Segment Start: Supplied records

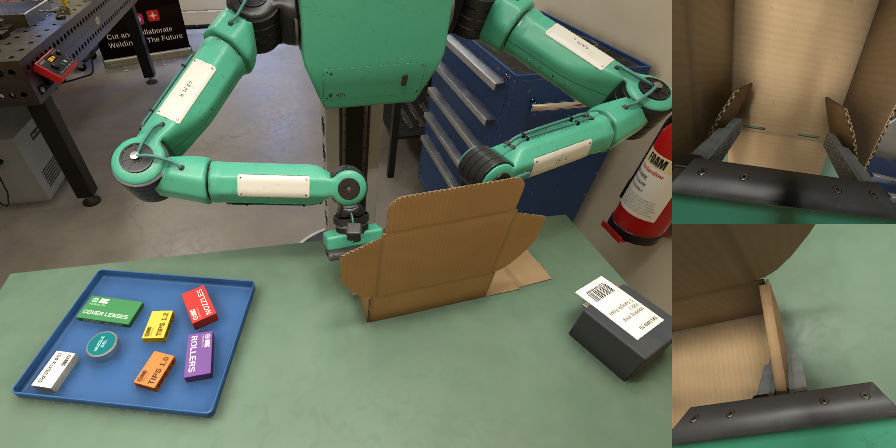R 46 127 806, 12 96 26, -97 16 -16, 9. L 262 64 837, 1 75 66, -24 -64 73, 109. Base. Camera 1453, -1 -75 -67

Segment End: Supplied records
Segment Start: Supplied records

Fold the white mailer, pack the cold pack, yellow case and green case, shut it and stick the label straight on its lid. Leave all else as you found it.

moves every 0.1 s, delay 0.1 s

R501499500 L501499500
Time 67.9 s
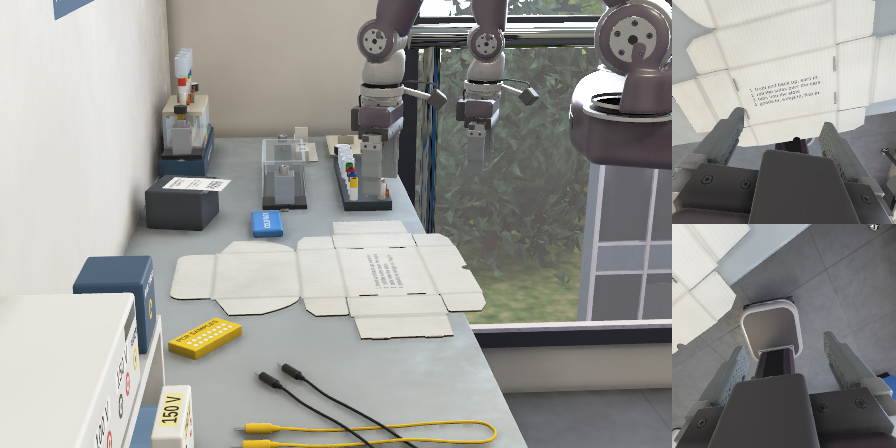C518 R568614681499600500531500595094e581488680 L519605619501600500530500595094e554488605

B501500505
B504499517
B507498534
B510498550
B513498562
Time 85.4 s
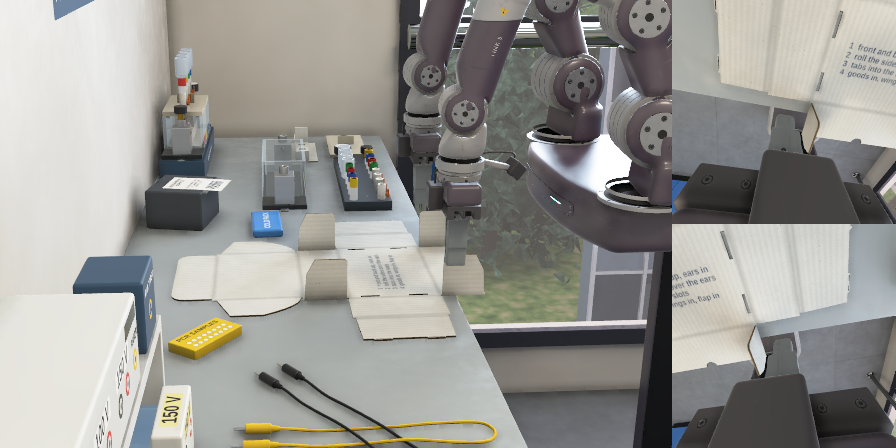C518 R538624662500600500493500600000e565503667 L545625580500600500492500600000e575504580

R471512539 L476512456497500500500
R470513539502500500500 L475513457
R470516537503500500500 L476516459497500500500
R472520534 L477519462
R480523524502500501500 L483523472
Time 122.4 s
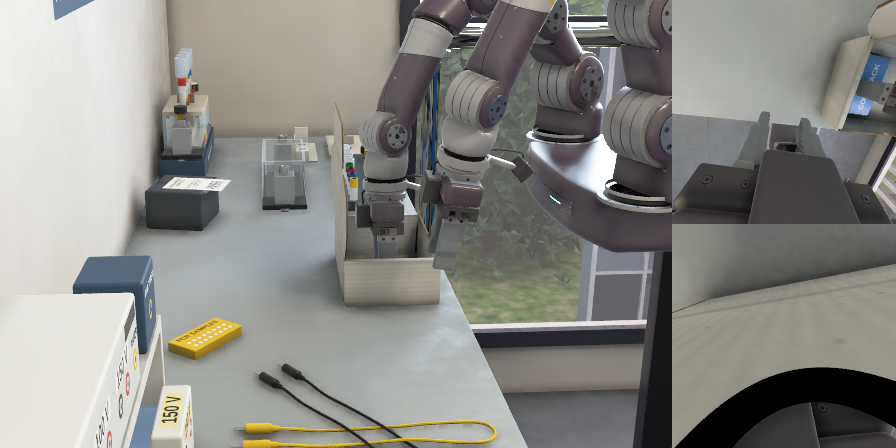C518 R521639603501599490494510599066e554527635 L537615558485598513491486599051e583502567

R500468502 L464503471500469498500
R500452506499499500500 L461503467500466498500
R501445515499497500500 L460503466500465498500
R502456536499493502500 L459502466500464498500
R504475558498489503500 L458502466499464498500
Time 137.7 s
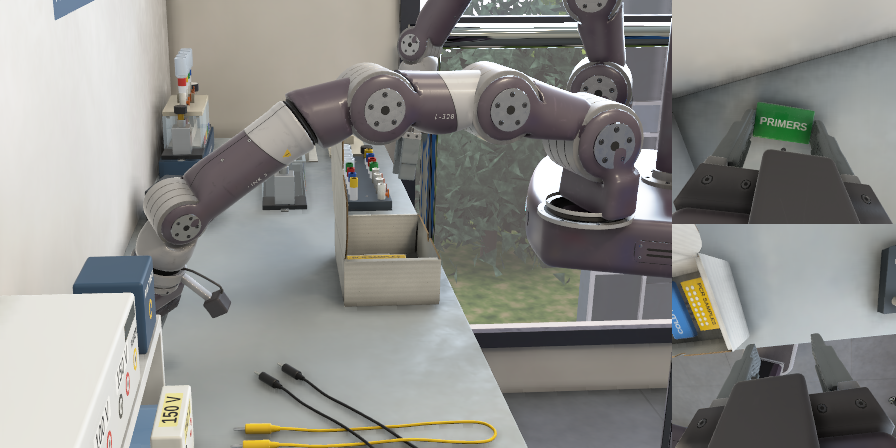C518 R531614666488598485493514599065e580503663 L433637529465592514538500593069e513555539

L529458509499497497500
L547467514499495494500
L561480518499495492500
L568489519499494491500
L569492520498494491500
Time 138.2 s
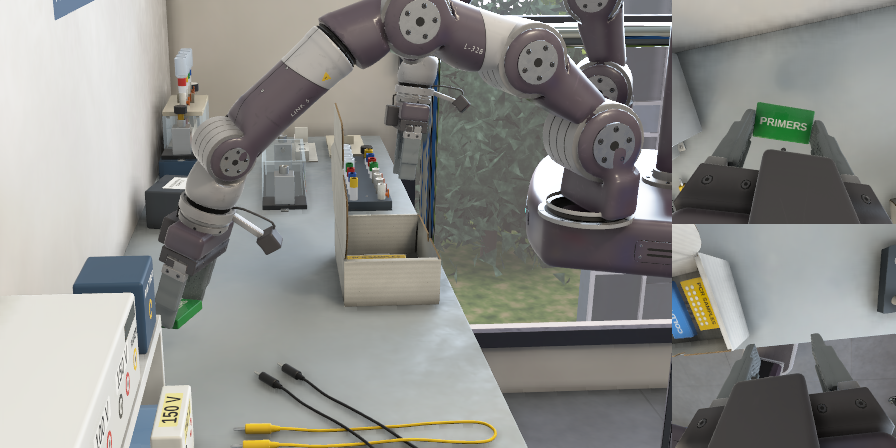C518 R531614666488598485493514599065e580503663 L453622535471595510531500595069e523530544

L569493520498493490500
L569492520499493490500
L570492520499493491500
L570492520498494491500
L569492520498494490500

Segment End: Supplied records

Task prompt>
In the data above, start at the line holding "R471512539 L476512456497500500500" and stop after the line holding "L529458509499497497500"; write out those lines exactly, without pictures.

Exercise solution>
R471512539 L476512456497500500500
R470513539502500500500 L475513457
R470516537503500500500 L476516459497500500500
R472520534 L477519462
R480523524502500501500 L483523472
Time 122.4 s
C518 R521639603501599490494510599066e554527635 L537615558485598513491486599051e583502567

R500468502 L464503471500469498500
R500452506499499500500 L461503467500466498500
R501445515499497500500 L460503466500465498500
R502456536499493502500 L459502466500464498500
R504475558498489503500 L458502466499464498500
Time 137.7 s
C518 R531614666488598485493514599065e580503663 L433637529465592514538500593069e513555539

L529458509499497497500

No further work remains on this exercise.